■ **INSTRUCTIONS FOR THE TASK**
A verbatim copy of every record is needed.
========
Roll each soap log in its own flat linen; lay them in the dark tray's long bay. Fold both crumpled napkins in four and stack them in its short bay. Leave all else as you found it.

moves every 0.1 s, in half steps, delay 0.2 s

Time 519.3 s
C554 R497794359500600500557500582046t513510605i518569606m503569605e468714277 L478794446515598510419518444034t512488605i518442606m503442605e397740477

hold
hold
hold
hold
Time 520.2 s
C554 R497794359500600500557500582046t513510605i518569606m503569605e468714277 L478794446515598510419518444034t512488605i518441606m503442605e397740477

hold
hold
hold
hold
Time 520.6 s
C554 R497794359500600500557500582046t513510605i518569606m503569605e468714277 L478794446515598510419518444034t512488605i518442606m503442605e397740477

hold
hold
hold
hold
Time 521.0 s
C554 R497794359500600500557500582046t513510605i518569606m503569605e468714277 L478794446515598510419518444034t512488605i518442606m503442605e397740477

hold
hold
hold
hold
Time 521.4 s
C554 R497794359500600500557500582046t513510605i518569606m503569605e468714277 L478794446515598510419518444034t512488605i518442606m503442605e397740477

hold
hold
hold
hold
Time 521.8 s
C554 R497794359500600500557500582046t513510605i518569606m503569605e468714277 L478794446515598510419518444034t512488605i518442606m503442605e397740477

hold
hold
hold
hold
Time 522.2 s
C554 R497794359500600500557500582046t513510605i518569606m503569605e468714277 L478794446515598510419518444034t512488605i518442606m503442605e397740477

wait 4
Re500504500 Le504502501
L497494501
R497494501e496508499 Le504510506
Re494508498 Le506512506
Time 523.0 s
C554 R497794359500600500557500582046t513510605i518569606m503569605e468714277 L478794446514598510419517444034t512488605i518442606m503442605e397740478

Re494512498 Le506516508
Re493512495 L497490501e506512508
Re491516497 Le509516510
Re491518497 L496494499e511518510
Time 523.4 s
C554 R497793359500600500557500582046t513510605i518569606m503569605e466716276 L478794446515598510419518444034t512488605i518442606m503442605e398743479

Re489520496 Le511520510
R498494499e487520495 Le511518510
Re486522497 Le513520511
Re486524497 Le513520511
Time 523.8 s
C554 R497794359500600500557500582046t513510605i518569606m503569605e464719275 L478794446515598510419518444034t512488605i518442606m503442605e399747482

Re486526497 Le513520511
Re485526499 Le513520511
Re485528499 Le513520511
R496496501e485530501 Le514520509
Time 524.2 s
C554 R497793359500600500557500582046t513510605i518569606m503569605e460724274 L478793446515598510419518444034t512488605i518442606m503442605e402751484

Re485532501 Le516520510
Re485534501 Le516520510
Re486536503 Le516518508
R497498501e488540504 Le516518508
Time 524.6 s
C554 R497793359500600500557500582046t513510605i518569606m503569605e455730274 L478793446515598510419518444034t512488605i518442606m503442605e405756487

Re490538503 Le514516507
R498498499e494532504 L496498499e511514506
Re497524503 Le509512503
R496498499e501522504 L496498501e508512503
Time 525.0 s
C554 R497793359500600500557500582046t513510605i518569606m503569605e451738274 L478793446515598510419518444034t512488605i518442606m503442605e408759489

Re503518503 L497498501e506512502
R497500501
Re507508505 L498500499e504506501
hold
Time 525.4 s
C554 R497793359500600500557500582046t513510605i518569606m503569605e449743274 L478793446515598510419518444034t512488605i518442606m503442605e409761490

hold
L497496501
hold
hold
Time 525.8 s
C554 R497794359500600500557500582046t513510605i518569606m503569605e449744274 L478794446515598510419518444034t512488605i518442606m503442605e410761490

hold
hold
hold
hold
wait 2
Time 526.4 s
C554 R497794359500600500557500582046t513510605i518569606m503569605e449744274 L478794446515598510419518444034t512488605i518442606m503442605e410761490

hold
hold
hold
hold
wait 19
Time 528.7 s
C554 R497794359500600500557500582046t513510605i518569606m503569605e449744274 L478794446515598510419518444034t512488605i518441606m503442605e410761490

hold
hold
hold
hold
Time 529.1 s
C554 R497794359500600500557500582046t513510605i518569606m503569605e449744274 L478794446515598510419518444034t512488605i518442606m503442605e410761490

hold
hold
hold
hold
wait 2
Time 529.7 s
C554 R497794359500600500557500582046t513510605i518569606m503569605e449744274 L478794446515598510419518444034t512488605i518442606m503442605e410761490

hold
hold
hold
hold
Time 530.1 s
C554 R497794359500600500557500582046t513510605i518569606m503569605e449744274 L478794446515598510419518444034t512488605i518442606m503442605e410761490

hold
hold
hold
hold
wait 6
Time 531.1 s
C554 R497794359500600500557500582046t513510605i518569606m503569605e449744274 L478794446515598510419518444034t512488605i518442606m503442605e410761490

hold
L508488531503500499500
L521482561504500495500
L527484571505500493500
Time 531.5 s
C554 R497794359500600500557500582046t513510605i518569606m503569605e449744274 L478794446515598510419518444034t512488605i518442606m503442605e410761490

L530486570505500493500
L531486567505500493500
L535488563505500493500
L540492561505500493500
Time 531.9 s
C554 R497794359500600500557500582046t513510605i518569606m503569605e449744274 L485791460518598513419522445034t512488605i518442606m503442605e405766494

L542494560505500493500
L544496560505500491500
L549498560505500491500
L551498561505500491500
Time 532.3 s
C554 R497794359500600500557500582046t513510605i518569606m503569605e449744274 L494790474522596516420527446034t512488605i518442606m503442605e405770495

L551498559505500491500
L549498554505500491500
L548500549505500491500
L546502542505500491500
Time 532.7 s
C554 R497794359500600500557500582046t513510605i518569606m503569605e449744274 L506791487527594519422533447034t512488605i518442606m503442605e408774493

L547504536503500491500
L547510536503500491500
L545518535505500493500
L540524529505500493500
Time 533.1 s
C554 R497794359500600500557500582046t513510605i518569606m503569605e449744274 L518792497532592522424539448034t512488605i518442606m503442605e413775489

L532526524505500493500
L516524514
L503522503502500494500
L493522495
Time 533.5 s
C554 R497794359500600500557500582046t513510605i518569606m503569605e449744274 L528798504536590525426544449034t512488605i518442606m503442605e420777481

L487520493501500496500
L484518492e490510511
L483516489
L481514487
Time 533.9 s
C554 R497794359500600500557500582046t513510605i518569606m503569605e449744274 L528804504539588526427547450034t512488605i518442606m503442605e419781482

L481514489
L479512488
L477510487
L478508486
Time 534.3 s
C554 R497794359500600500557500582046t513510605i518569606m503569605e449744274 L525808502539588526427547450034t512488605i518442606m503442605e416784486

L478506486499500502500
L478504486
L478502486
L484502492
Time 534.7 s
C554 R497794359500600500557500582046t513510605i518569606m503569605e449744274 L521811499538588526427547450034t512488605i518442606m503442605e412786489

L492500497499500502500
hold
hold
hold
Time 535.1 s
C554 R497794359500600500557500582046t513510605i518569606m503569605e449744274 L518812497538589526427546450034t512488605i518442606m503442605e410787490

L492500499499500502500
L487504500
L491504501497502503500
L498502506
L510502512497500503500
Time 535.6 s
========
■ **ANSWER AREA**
Roll each soap log in its own flat linen; lay them in the dark tray's long bay. Fold both crumpled napkins in four and stack them in its short bay. Leave all else as you found it.

moves every 0.1 s, in half steps, delay 0.2 s

Time 519.3 s
C554 R497794359500600500557500582046t513510605i518569606m503569605e468714277 L478794446515598510419518444034t512488605i518442606m503442605e397740477

hold
hold
hold
hold
Time 520.2 s
C554 R497794359500600500557500582046t513510605i518569606m503569605e468714277 L478794446515598510419518444034t512488605i518441606m503442605e397740477

hold
hold
hold
hold
Time 520.6 s
C554 R497794359500600500557500582046t513510605i518569606m503569605e468714277 L478794446515598510419518444034t512488605i518442606m503442605e397740477

hold
hold
hold
hold
Time 521.0 s
C554 R497794359500600500557500582046t513510605i518569606m503569605e468714277 L478794446515598510419518444034t512488605i518442606m503442605e397740477

hold
hold
hold
hold
Time 521.4 s
C554 R497794359500600500557500582046t513510605i518569606m503569605e468714277 L478794446515598510419518444034t512488605i518442606m503442605e397740477

hold
hold
hold
hold
Time 521.8 s
C554 R497794359500600500557500582046t513510605i518569606m503569605e468714277 L478794446515598510419518444034t512488605i518442606m503442605e397740477

hold
hold
hold
hold
Time 522.2 s
C554 R497794359500600500557500582046t513510605i518569606m503569605e468714277 L478794446515598510419518444034t512488605i518442606m503442605e397740477

wait 4
Re500504500 Le504502501
L497494501
R497494501e496508499 Le504510506
Re494508498 Le506512506
Time 523.0 s
C554 R497794359500600500557500582046t513510605i518569606m503569605e468714277 L478794446514598510419517444034t512488605i518442606m503442605e397740478

Re494512498 Le506516508
Re493512495 L497490501e506512508
Re491516497 Le509516510
Re491518497 L496494499e511518510
Time 523.4 s
C554 R497793359500600500557500582046t513510605i518569606m503569605e466716276 L478794446515598510419518444034t512488605i518442606m503442605e398743479

Re489520496 Le511520510
R498494499e487520495 Le511518510
Re486522497 Le513520511
Re486524497 Le513520511
Time 523.8 s
C554 R497794359500600500557500582046t513510605i518569606m503569605e464719275 L478794446515598510419518444034t512488605i518442606m503442605e399747482

Re486526497 Le513520511
Re485526499 Le513520511
Re485528499 Le513520511
R496496501e485530501 Le514520509
Time 524.2 s
C554 R497793359500600500557500582046t513510605i518569606m503569605e460724274 L478793446515598510419518444034t512488605i518442606m503442605e402751484

Re485532501 Le516520510
Re485534501 Le516520510
Re486536503 Le516518508
R497498501e488540504 Le516518508
Time 524.6 s
C554 R497793359500600500557500582046t513510605i518569606m503569605e455730274 L478793446515598510419518444034t512488605i518442606m503442605e405756487

Re490538503 Le514516507
R498498499e494532504 L496498499e511514506
Re497524503 Le509512503
R496498499e501522504 L496498501e508512503
Time 525.0 s
C554 R497793359500600500557500582046t513510605i518569606m503569605e451738274 L478793446515598510419518444034t512488605i518442606m503442605e408759489

Re503518503 L497498501e506512502
R497500501
Re507508505 L498500499e504506501
hold
Time 525.4 s
C554 R497793359500600500557500582046t513510605i518569606m503569605e449743274 L478793446515598510419518444034t512488605i518442606m503442605e409761490

hold
L497496501
hold
hold
Time 525.8 s
C554 R497794359500600500557500582046t513510605i518569606m503569605e449744274 L478794446515598510419518444034t512488605i518442606m503442605e410761490

hold
hold
hold
hold
wait 2
Time 526.4 s
C554 R497794359500600500557500582046t513510605i518569606m503569605e449744274 L478794446515598510419518444034t512488605i518442606m503442605e410761490

hold
hold
hold
hold
wait 19
Time 528.7 s
C554 R497794359500600500557500582046t513510605i518569606m503569605e449744274 L478794446515598510419518444034t512488605i518441606m503442605e410761490

hold
hold
hold
hold
Time 529.1 s
C554 R497794359500600500557500582046t513510605i518569606m503569605e449744274 L478794446515598510419518444034t512488605i518442606m503442605e410761490

hold
hold
hold
hold
wait 2
Time 529.7 s
C554 R497794359500600500557500582046t513510605i518569606m503569605e449744274 L478794446515598510419518444034t512488605i518442606m503442605e410761490

hold
hold
hold
hold
Time 530.1 s
C554 R497794359500600500557500582046t513510605i518569606m503569605e449744274 L478794446515598510419518444034t512488605i518442606m503442605e410761490

hold
hold
hold
hold
wait 6
Time 531.1 s
C554 R497794359500600500557500582046t513510605i518569606m503569605e449744274 L478794446515598510419518444034t512488605i518442606m503442605e410761490

hold
L508488531503500499500
L521482561504500495500
L527484571505500493500
Time 531.5 s
C554 R497794359500600500557500582046t513510605i518569606m503569605e449744274 L478794446515598510419518444034t512488605i518442606m503442605e410761490

L530486570505500493500
L531486567505500493500
L535488563505500493500
L540492561505500493500
Time 531.9 s
C554 R497794359500600500557500582046t513510605i518569606m503569605e449744274 L485791460518598513419522445034t512488605i518442606m503442605e405766494

L542494560505500493500
L544496560505500491500
L549498560505500491500
L551498561505500491500
Time 532.3 s
C554 R497794359500600500557500582046t513510605i518569606m503569605e449744274 L494790474522596516420527446034t512488605i518442606m503442605e405770495

L551498559505500491500
L549498554505500491500
L548500549505500491500
L546502542505500491500
Time 532.7 s
C554 R497794359500600500557500582046t513510605i518569606m503569605e449744274 L506791487527594519422533447034t512488605i518442606m503442605e408774493

L547504536503500491500
L547510536503500491500
L545518535505500493500
L540524529505500493500
Time 533.1 s
C554 R497794359500600500557500582046t513510605i518569606m503569605e449744274 L518792497532592522424539448034t512488605i518442606m503442605e413775489

L532526524505500493500
L516524514
L503522503502500494500
L493522495
Time 533.5 s
C554 R497794359500600500557500582046t513510605i518569606m503569605e449744274 L528798504536590525426544449034t512488605i518442606m503442605e420777481

L487520493501500496500
L484518492e490510511
L483516489
L481514487
Time 533.9 s
C554 R497794359500600500557500582046t513510605i518569606m503569605e449744274 L528804504539588526427547450034t512488605i518442606m503442605e419781482

L481514489
L479512488
L477510487
L478508486
Time 534.3 s
C554 R497794359500600500557500582046t513510605i518569606m503569605e449744274 L525808502539588526427547450034t512488605i518442606m503442605e416784486

L478506486499500502500
L478504486
L478502486
L484502492
Time 534.7 s
C554 R497794359500600500557500582046t513510605i518569606m503569605e449744274 L521811499538588526427547450034t512488605i518442606m503442605e412786489

L492500497499500502500
hold
hold
hold
Time 535.1 s
C554 R497794359500600500557500582046t513510605i518569606m503569605e449744274 L518812497538589526427546450034t512488605i518442606m503442605e410787490

L492500499499500502500
L487504500
L491504501497502503500
L498502506
L510502512497500503500
Time 535.6 s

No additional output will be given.